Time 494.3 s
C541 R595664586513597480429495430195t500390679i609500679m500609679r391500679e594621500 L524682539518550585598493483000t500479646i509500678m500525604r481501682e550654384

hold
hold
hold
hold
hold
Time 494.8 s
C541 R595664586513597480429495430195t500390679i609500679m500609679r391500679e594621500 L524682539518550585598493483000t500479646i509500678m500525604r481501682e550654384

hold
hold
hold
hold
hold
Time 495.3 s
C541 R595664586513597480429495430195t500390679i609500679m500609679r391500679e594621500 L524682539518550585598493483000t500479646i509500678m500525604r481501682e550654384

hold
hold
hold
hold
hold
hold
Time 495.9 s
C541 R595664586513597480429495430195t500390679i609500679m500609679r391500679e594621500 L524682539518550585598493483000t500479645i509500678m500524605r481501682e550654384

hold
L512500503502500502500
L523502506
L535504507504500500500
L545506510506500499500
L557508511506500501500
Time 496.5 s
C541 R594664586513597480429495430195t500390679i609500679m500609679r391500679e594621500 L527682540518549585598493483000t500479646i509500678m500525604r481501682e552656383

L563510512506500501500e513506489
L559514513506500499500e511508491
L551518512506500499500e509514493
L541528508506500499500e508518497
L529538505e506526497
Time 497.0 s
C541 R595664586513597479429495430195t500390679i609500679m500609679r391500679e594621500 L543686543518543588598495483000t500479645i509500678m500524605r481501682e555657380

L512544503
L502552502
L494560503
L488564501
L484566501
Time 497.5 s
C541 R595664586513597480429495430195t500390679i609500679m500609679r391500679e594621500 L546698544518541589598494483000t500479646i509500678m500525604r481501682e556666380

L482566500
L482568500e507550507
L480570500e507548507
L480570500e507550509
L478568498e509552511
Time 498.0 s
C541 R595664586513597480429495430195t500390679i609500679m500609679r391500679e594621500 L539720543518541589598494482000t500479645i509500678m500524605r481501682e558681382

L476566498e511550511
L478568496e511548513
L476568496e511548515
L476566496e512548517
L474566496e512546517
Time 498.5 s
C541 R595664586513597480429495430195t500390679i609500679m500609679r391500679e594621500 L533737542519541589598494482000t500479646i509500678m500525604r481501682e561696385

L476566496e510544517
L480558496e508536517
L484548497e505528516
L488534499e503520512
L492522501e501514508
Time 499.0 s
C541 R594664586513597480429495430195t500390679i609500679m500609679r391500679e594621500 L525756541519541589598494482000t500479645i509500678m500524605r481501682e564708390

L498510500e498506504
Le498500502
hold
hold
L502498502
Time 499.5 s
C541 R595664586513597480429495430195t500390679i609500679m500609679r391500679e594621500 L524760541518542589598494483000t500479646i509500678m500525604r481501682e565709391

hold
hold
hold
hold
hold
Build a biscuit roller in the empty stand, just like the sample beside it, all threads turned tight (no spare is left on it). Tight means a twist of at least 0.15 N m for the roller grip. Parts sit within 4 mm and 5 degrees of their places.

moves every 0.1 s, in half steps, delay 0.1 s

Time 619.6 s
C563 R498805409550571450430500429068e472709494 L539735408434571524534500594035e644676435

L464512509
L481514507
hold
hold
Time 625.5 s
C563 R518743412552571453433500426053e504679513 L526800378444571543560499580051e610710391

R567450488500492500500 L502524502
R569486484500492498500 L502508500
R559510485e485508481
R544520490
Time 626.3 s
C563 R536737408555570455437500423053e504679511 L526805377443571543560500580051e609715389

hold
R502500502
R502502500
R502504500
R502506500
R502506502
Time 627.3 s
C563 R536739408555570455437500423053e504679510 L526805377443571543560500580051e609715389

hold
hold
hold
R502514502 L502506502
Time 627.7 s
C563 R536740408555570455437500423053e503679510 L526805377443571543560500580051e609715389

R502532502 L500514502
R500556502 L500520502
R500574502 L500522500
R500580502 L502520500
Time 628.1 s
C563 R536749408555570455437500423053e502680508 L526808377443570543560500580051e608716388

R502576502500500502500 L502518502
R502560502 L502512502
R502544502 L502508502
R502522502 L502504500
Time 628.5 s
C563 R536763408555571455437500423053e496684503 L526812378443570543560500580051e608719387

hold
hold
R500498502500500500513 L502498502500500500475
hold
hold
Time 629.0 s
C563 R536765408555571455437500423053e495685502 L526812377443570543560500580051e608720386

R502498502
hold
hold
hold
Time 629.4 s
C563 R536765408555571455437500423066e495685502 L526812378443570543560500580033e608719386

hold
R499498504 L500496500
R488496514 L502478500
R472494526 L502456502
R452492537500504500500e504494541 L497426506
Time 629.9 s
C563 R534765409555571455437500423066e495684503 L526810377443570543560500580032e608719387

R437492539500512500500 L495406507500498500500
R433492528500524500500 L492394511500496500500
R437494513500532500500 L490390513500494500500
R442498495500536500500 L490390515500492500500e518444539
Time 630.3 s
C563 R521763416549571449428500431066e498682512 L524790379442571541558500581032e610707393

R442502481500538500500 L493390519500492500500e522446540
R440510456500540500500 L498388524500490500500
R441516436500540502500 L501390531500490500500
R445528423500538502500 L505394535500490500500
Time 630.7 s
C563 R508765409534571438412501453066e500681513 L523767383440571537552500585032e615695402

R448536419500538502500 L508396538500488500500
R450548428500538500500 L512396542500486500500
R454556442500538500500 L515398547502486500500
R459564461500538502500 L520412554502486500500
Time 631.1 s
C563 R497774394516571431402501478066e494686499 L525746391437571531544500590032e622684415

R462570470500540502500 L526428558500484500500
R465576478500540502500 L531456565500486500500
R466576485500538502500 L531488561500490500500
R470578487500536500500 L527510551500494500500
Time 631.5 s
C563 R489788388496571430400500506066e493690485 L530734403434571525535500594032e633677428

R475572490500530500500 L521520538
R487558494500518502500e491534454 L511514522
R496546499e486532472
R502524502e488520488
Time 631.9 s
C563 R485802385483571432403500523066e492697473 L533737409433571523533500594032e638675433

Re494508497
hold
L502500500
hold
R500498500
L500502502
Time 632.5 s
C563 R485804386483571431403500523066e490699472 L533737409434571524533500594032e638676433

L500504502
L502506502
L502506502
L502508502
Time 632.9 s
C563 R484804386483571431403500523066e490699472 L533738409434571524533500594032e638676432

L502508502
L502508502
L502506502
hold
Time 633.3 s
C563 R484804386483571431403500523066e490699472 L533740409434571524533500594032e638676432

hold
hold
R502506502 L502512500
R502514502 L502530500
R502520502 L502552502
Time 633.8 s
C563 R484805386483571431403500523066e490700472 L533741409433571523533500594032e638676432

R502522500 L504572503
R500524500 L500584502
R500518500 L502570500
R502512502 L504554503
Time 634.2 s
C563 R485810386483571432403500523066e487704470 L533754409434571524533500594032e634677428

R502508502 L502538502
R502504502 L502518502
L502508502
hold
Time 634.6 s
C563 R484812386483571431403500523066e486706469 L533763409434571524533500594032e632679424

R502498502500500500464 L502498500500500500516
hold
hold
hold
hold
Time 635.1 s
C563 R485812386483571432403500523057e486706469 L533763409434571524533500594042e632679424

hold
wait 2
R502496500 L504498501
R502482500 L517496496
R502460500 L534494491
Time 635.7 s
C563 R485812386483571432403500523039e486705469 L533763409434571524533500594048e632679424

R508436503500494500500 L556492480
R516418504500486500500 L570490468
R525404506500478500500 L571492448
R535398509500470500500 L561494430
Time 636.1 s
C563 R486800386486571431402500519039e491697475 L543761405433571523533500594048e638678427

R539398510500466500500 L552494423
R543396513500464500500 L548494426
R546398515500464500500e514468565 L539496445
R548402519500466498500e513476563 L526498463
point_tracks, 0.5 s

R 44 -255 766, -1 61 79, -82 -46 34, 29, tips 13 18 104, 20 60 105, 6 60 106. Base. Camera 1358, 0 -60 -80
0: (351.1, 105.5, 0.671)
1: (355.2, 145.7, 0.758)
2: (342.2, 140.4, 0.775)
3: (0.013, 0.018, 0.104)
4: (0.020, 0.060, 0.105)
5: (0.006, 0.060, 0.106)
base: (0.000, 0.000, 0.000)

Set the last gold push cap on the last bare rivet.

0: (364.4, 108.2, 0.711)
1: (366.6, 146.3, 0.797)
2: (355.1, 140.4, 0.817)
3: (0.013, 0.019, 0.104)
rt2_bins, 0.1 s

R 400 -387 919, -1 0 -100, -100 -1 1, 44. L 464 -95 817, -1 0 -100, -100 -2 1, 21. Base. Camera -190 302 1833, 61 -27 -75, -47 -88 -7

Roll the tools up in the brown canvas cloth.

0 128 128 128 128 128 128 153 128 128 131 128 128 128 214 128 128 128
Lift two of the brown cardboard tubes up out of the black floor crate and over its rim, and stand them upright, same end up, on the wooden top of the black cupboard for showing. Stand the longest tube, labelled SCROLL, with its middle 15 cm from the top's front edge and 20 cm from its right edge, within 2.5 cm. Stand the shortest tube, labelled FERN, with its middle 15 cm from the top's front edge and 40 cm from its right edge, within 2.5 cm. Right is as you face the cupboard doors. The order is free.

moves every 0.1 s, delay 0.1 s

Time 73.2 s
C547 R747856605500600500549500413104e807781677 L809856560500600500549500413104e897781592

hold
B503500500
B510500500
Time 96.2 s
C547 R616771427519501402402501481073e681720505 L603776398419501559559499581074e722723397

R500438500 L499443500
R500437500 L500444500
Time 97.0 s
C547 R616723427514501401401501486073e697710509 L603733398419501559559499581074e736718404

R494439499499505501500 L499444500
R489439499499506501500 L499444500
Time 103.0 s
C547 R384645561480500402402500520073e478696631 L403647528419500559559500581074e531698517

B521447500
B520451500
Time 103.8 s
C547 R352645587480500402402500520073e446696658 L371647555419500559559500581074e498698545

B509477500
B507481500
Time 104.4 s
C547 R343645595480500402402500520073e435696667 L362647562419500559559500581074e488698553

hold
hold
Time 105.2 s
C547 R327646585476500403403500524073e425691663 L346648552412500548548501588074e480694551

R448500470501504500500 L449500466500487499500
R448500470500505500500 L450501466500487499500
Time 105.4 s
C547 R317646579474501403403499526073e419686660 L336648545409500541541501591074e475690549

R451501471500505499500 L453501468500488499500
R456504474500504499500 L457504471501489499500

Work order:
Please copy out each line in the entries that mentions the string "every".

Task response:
moves every 0.1 s, in half steps, delay 0.1 s
moves every 0.1 s, delay 0.1 s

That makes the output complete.